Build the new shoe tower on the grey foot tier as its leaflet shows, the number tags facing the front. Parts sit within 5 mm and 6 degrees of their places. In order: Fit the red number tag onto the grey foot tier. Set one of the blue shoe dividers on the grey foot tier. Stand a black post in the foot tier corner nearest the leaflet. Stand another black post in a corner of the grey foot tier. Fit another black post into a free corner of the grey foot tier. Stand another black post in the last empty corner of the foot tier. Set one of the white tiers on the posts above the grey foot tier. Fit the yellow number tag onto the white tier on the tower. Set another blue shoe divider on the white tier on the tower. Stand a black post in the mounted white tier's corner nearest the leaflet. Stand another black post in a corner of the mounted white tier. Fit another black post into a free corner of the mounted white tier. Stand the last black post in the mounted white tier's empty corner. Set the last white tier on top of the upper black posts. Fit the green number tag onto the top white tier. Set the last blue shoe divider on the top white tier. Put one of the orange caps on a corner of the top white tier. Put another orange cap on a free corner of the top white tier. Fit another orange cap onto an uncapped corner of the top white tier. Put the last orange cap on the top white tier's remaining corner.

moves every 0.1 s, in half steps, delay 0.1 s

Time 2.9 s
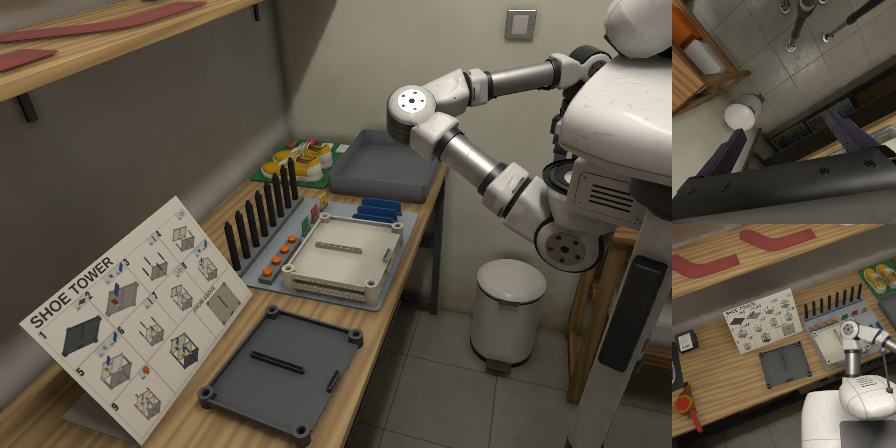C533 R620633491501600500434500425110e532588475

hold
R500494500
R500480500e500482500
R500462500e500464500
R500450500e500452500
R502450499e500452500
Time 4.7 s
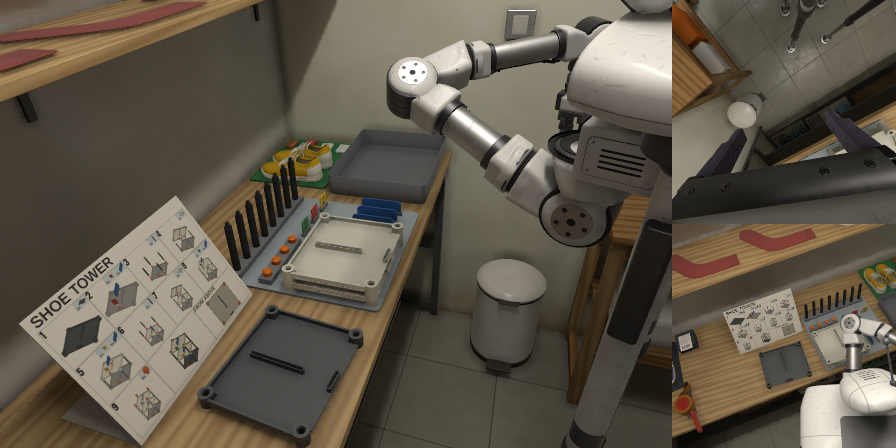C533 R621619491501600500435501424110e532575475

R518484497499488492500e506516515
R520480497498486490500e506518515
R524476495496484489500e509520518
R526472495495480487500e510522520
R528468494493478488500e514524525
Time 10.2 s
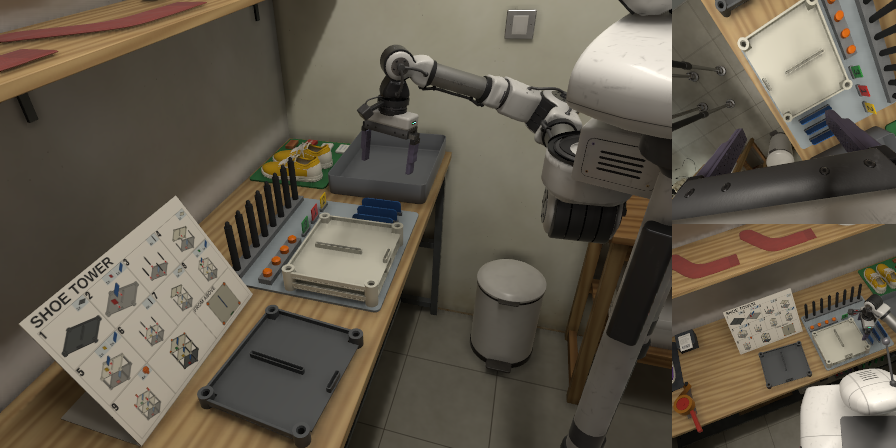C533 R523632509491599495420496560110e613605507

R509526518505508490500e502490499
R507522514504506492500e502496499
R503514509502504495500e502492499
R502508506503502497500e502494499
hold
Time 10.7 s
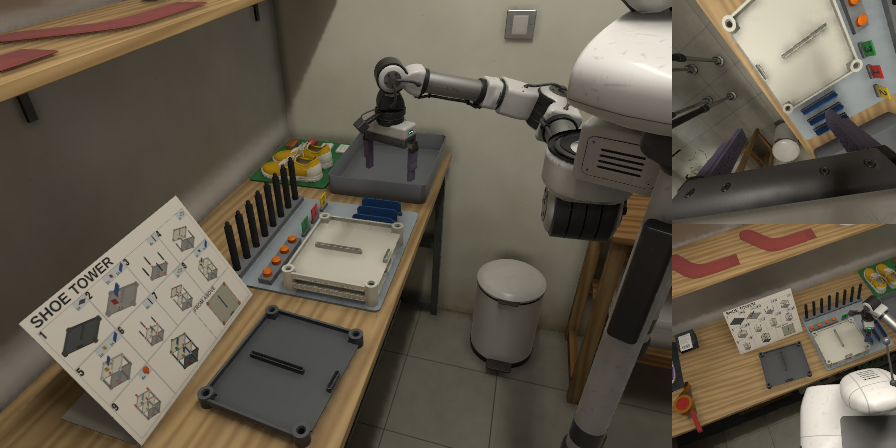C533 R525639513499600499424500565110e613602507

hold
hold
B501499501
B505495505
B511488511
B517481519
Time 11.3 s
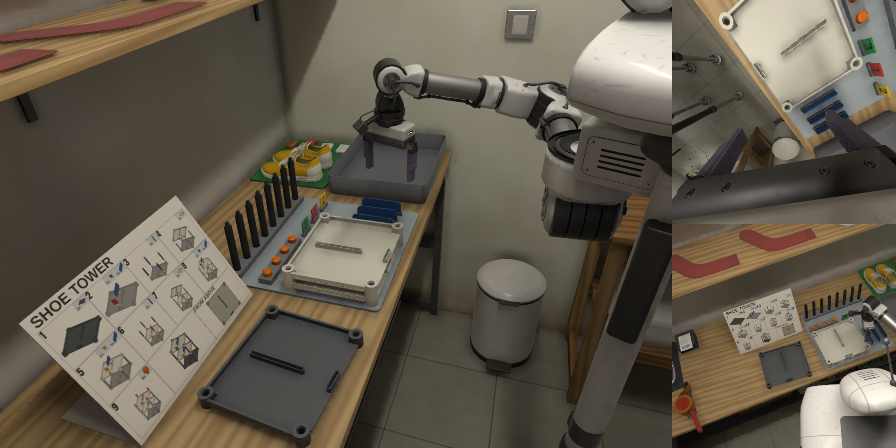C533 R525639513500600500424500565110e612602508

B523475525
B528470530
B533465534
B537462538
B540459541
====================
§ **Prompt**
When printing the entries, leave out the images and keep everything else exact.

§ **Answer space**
Build the new shoe tower on the grey foot tier as its leaflet shows, the number tags facing the front. Parts sit within 5 mm and 6 degrees of their places. In order: Fit the red number tag onto the grey foot tier. Set one of the blue shoe dividers on the grey foot tier. Stand a black post in the foot tier corner nearest the leaflet. Stand another black post in a corner of the grey foot tier. Fit another black post into a free corner of the grey foot tier. Stand another black post in the last empty corner of the foot tier. Set one of the white tiers on the posts above the grey foot tier. Fit the yellow number tag onto the white tier on the tower. Set another blue shoe divider on the white tier on the tower. Stand a black post in the mounted white tier's corner nearest the leaflet. Stand another black post in a corner of the mounted white tier. Fit another black post into a free corner of the mounted white tier. Stand the last black post in the mounted white tier's empty corner. Set the last white tier on top of the upper black posts. Fit the green number tag onto the top white tier. Set the last blue shoe divider on the top white tier. Put one of the orange caps on a corner of the top white tier. Put another orange cap on a free corner of the top white tier. Fit another orange cap onto an uncapped corner of the top white tier. Put the last orange cap on the top white tier's remaining corner.

moves every 0.1 s, in half steps, delay 0.1 s

Time 2.9 s
C533 R620633491501600500434500425110e532588475

hold
R500494500
R500480500e500482500
R500462500e500464500
R500450500e500452500
R502450499e500452500
Time 4.7 s
C533 R621619491501600500435501424110e532575475

R518484497499488492500e506516515
R520480497498486490500e506518515
R524476495496484489500e509520518
R526472495495480487500e510522520
R528468494493478488500e514524525
Time 10.2 s
C533 R523632509491599495420496560110e613605507

R509526518505508490500e502490499
R507522514504506492500e502496499
R503514509502504495500e502492499
R502508506503502497500e502494499
hold
Time 10.7 s
C533 R525639513499600499424500565110e613602507

hold
hold
B501499501
B505495505
B511488511
B517481519
Time 11.3 s
C533 R525639513500600500424500565110e612602508

B523475525
B528470530
B533465534
B537462538
B540459541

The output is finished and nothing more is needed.